Le tribunal judiciaire, statuant en premier ressort, a rendu un jugement le [date à insérer] ordonnant la liquidation judiciaire. Après l’ouverture d’une procédure de redressement, le tribunal a examiné la possibilité de poursuivre l’exploitation. Constatant l’impossibilité manifeste du redressement, il a prononcé la liquidation et appliqué la procédure simplifiée. La décision précise également les modalités de réalisation de l’actif et le délai de clôture de la procédure.
La conversion en liquidation pour impossibilité de redressement
Les conditions légales de la conversion
Le tribunal peut prononcer la liquidation à tout moment de la période d’observation si « le redressement est manifestement impossible » (Sur l’ouverture…, premier alinéa). Cette appréciation souveraine s’appuie sur un faisceau d’indices concrets tirés du dossier. Le juge relève ainsi l’existence de dettes postérieures importantes et l’absence de documents comptables pourtant requis. Ces éléments objectifs fondent légalement la décision de conversion.
La portée de l’appréciation souveraine des juges
L’impossibilité du redressement est établie par l’absence totale de perspectives de rétablissement. Le tribunal constate « l’absence de proposition sérieuse du débiteur pour apurer son passif et poursuivre l’activité » (Sur l’ouverture…, septième alinéa). Cette carence, couplée à un passif important et à une absence de rentabilité, rend toute élaboration de plan irréaliste. La décision rappelle ainsi que la période d’observation n’est pas une fin en soi et protège les créanciers contre une aggravation du passif.
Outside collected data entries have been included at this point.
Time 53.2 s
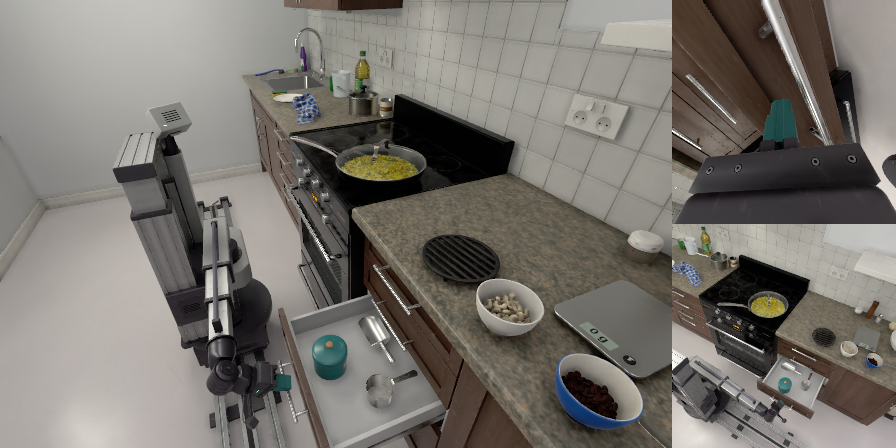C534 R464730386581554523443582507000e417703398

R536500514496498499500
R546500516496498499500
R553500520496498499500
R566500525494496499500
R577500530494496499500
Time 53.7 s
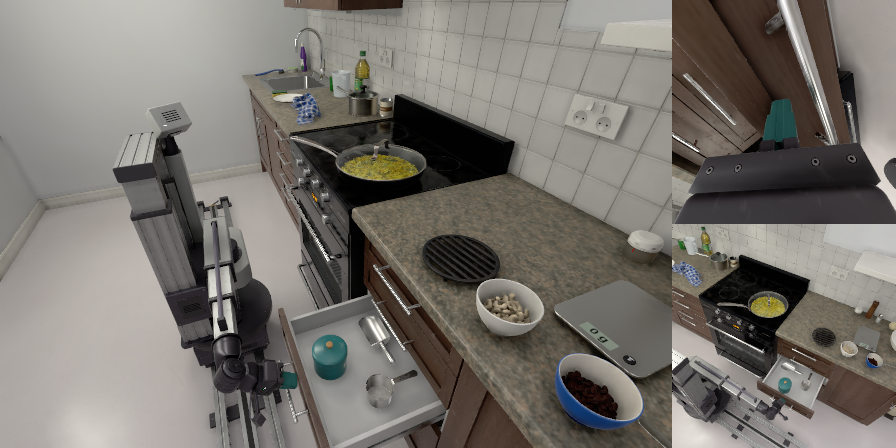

L’application de la procédure simplifiée de liquidation
Le champ d’application de la procédure accélérée
La procédure simplifiée s’applique obligatoirement lorsque l’entreprise remplit trois critères cumulatifs concernant son actif, son effectif et son chiffre d’affaires. Le tribunal vérifie que le débiteur « remplit les trois critères cumulatifs susvisés » (Sur l’application…, troisième alinéa). Cette qualification est impérative et écarte toute appréciation discrétionnaire du juge, assurant une célérité procédurale pour les très petites entreprises.
Les conséquences sur le déroulement et la clôture de la procédure
Le prononcé de la procédure simplifiée entraîne un délai de clôture contraint. Ce délai est de six mois, sauf si l’effectif et le chiffre d’affaires dépassent certains seuils. En l’espèce, le tribunal « constate que l’entreprise débitrice ne dépasse pas les deux critères cumulatifs » (Sur l’application…, sixième alinéa). Le délai de base de six mois est donc maintenu, imposant au liquidateur une réalisation rapide de l’actif et une clôture accélérée pour dégager les éventuels dividendes.